Legacy Giving in the Eyes of the Young

planned givingBy Ariella Cohen

When you talk about legacy giving or endowments, most people think of Baby Boomers and senior citizens. Many people were surprised when, at 32 years old, I became part of the committee for a new program brought to Cincinnati called Create Your Jewish Legacy. Designed to help our community achieve sustainability, the program focuses on increasing legacy giving, often referred to as planned giving, in a collaborative, community-wide way.

When I reached out to my friends, and fellow community Gen-Xers, they generally hadn’t thought about legacy giving, but it didn’t take much explaining for them to get on board right alongside my husband Andy and I. In our thirties, many of us have families and have settled into a career. We have probably thought about or put together a will, have retirement funds and/or life insurance, or are beginning to think about the process. I realized that this is actually the right time to start talking about legacy gifts and making the commitment for the future of our Jewish communities.

In fact, one of the most surprising results from the Create Your Jewish Legacy program in Cincinnati so far has been that one third of those who have made legacy commitments to our local Jewish organizations and congregations are under 45 years old!

Typically, 17% of individuals with charitable gifts in their wills are under 45. Although Cincinnati’s program includes commitments made through a variety of vehicles in addition to wills, we are seeing double that rate.

Why have we seen such success? I believe the answer is simple: we are asking, and because our generation cares about the future of our Cincinnati Jewish community.

I have sat in on a number of training seminars run by leading thinkers on endowments and planned giving. Most experts don’t even discuss age groups under 55. We are demonstrating reason to start the conversation. We are proving that it pays to simply ask and talk about the importance of sustaining our Jewish community.

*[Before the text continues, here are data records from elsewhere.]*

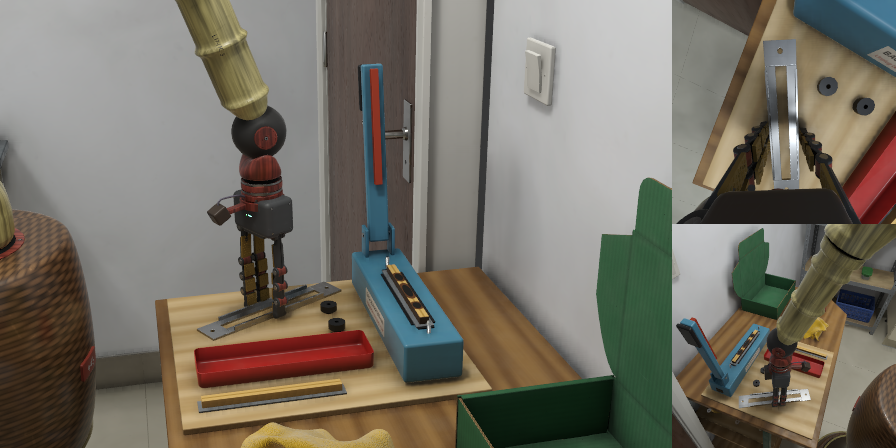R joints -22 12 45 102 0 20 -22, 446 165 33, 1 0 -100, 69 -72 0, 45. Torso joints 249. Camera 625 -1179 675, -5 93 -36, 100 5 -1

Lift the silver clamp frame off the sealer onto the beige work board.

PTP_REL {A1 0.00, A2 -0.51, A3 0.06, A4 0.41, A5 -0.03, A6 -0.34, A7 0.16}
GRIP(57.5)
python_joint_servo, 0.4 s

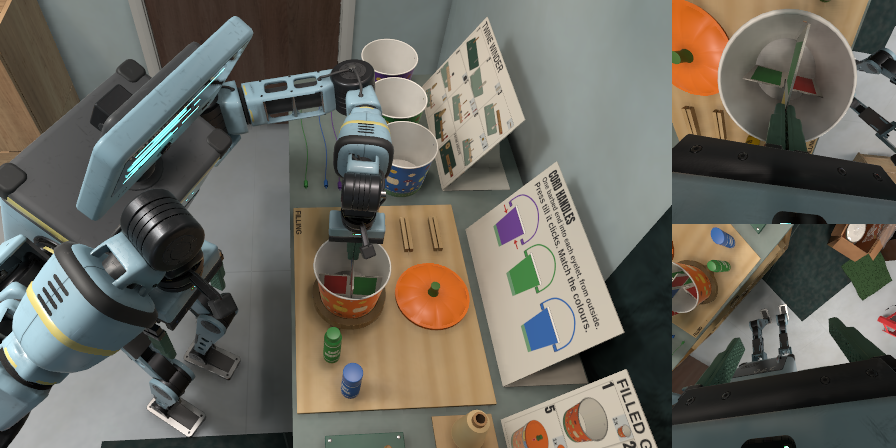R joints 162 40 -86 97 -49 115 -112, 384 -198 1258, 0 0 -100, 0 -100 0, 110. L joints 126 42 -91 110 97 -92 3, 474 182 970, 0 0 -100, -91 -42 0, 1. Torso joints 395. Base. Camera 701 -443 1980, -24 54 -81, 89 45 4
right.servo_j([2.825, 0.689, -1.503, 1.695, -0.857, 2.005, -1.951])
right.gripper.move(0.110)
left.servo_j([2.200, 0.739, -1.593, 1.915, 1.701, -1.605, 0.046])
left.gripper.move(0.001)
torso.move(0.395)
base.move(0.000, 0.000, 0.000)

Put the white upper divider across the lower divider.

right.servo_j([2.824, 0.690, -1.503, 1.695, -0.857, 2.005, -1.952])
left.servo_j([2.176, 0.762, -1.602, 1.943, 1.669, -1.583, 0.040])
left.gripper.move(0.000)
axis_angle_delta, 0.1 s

It’s also worth note that we are not just asking for money – we’re talking to people about their values and what they want to hand down to future generations. It’s affirming their Jewish identity and experience, and offering a way to perpetuate that. Many people have started walking away from our legacy conversations with a desire to become more involved in the Jewish community today to help ensure its growth and strength for tomorrow.

In some ways, it’s easier to make these legacy preparations when you are young. It’s also easy for those of us with young kids to start envisioning and being invested in the future of our community in a more long-term way. More than annual campaign gifts, which might compete with current family needs, legacy gifts are about what’s left. In other words, donors keep their money throughout their lives, and their beneficiaries – nonprofits and relatives alike – share what’s left. It makes legacy giving simple, flexible, and accessible to those of all ages and levels of resources.

Recently, I brought together a group of my friends and peers to the Cincinnati JCC to talk about legacy giving. Each of the people present have now made a commitment. All of us in the room had benefited from the strong, supportive and vibrant Jewish community we have in Cincinnati, and we recognized that our generation needs to step up to ensure that the great programs and institutions of today will last for future generations.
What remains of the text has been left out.